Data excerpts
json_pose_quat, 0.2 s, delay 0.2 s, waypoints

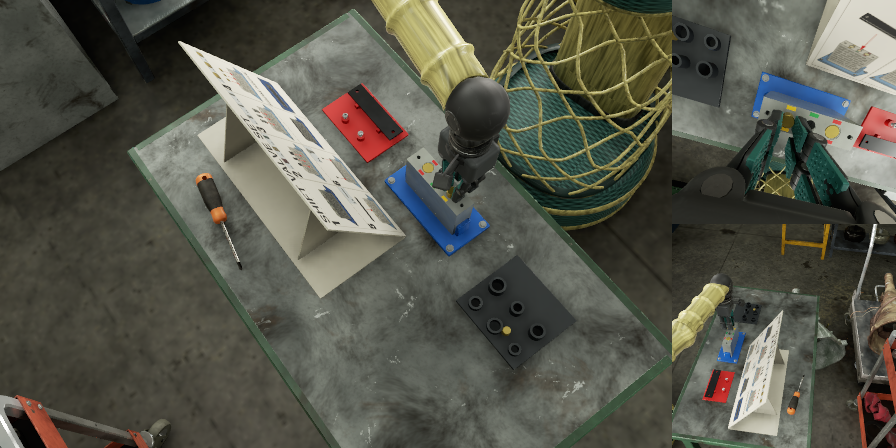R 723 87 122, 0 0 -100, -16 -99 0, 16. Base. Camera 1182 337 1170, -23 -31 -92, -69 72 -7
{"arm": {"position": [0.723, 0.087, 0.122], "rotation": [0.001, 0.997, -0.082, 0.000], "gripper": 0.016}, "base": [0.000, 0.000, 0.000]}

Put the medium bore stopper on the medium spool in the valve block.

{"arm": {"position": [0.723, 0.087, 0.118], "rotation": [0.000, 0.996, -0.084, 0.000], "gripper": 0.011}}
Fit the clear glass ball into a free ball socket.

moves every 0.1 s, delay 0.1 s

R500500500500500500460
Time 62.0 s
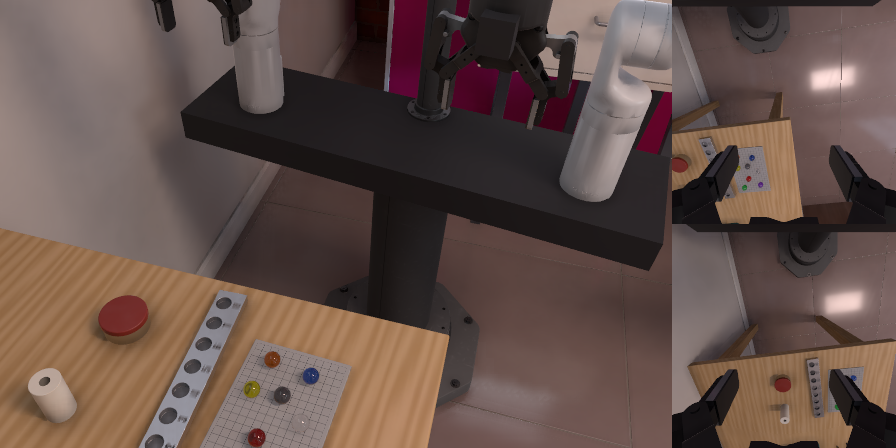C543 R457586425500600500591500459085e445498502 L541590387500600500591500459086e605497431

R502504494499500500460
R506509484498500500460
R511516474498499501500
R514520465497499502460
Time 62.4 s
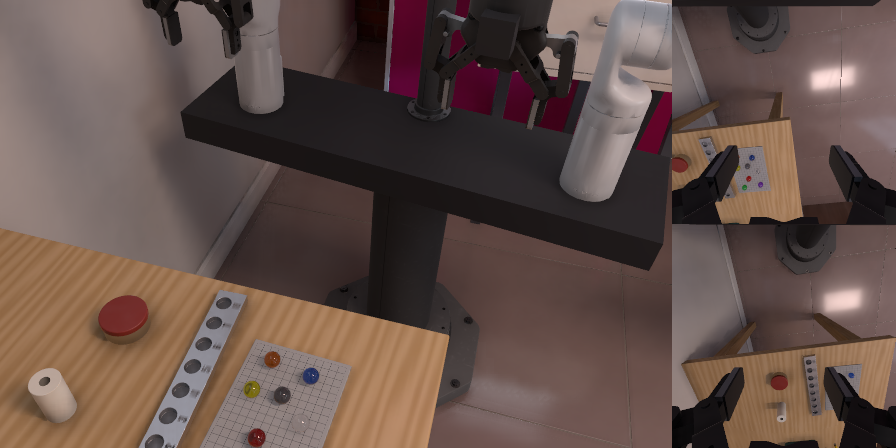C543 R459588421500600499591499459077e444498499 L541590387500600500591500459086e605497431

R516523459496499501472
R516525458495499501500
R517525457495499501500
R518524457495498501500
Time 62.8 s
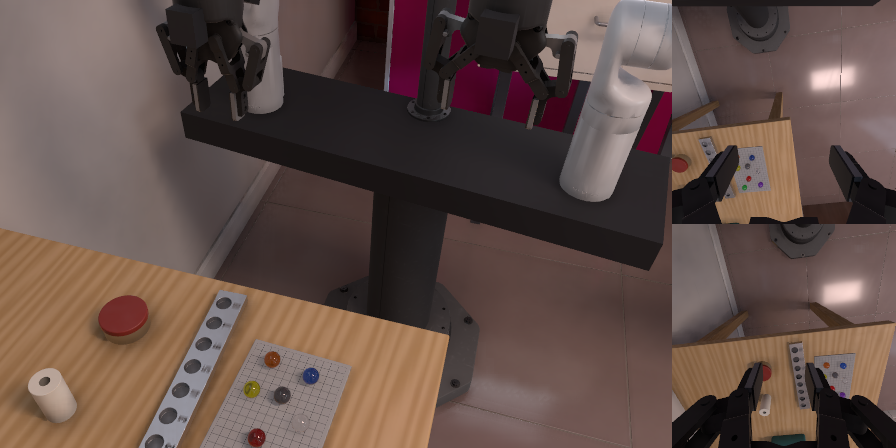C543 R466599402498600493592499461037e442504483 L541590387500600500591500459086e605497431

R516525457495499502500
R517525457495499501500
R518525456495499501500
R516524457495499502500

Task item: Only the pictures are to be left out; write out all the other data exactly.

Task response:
json_pose_quat, 0.2 s, delay 0.2 s, waypoints

R 723 87 122, 0 0 -100, -16 -99 0, 16. Base. Camera 1182 337 1170, -23 -31 -92, -69 72 -7
{"arm": {"position": [0.723, 0.087, 0.122], "rotation": [0.001, 0.997, -0.082, 0.000], "gripper": 0.016}, "base": [0.000, 0.000, 0.000]}

Put the medium bore stopper on the medium spool in the valve block.

{"arm": {"position": [0.723, 0.087, 0.118], "rotation": [0.000, 0.996, -0.084, 0.000], "gripper": 0.011}}
Fit the clear glass ball into a free ball socket.

moves every 0.1 s, delay 0.1 s

R500500500500500500460
Time 62.0 s
C543 R457586425500600500591500459085e445498502 L541590387500600500591500459086e605497431

R502504494499500500460
R506509484498500500460
R511516474498499501500
R514520465497499502460
Time 62.4 s
C543 R459588421500600499591499459077e444498499 L541590387500600500591500459086e605497431

R516523459496499501472
R516525458495499501500
R517525457495499501500
R518524457495498501500
Time 62.8 s
C543 R466599402498600493592499461037e442504483 L541590387500600500591500459086e605497431

R516525457495499502500
R517525457495499501500
R518525456495499501500
R516524457495499502500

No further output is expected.